What I learned this week

David G

Well-known Member
I worked on fuel valves and electronic governors for natural gas engines this week. It really helped that I did the fuel injection on the MH a few years ago, and worked with the vendor on the fuel injection in MN last year on the natural gas engines.

The fuel valve is locked at a certain position during cranking, much like duration on an injector. You pick a small position, and keep raising that position until it fires. On the natural gas engines you have to purge the engine out between attempts so you do not leave all that gas in the manifolds and cylinder, so it does take a while. You then ramp the fuel valve open until it idles at the right RPM, then allow the governor to take over once it is warmed up and can go online. The compressor is open to the discharge and has a bypass valve so it stays full, the inlet valve is opened while the bypass valve is closed to load the compressor.

It took about a day of trials to get the first engine running, then we knew where to put the settings.

These do not have temperature compensation, so I might need to go back this winter and open up these settings for cold weather.
 
Some of these have a throttle plate for air control, and others just control the boost to maintain air fuel ratio. The turbo's use compressed air to spool them up and provide boost until they are working.

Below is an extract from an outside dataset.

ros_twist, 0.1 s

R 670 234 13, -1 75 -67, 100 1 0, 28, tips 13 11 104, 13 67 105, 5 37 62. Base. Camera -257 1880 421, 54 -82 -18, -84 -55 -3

We sometimes retard the timing about 10 degrees to get enough heat in the turbo to provide boost so there is enough air. The engines will detonate under these rich conditions of too little boost. Once the engine is working, there is plenty of energy to spin the turbos. It is a balancing act to get the engine to produce enough torque to load up with the timing that slow so it can produce its own boost, then you can advance the timing.
 
Just like setting the carb on engines so to speak, only electronicly. You do have a good job.
 
I see you have it backwards again! A lean condition is what causes detonation. Always start out rich to protect an engine. More boost leans the mixture so you have to add more fuel as the boost increases. In the old Cummins engines the fuel was increased with an Android valve as the boost increased. Of course with a diesel engine they never detonate, they just get better economy when they run lean. In modern gas engines the fuel mixture is set rich like maybe 12 to one, then the oxygen sensor leans out the mixture so even if the oxygen sensor fails the engine will just run a little rich and won't be destroyed. Those big engines might need to be backed off to 5 degrees or even 0 degrees at start up. On my Toyota pickup, the timing is set at 0 degrees. First time I have seen that but that's what the book says.
 
David are these engines hand cranked or cranked by computer? I like to follow your post on these engines. Also when cranking the engine is the station online or off line?

The Clarks (HBA 5T) and (HLA 10T) started with 28 degree retard to help the jet air spin the turbo up and would run 0 tdc at minimum speed until engine loaded. Not an engine made that can detonate like a Clark.
 
RLP,

These are 2000 -10000 HP engines, when you know what you are talking about, please join in.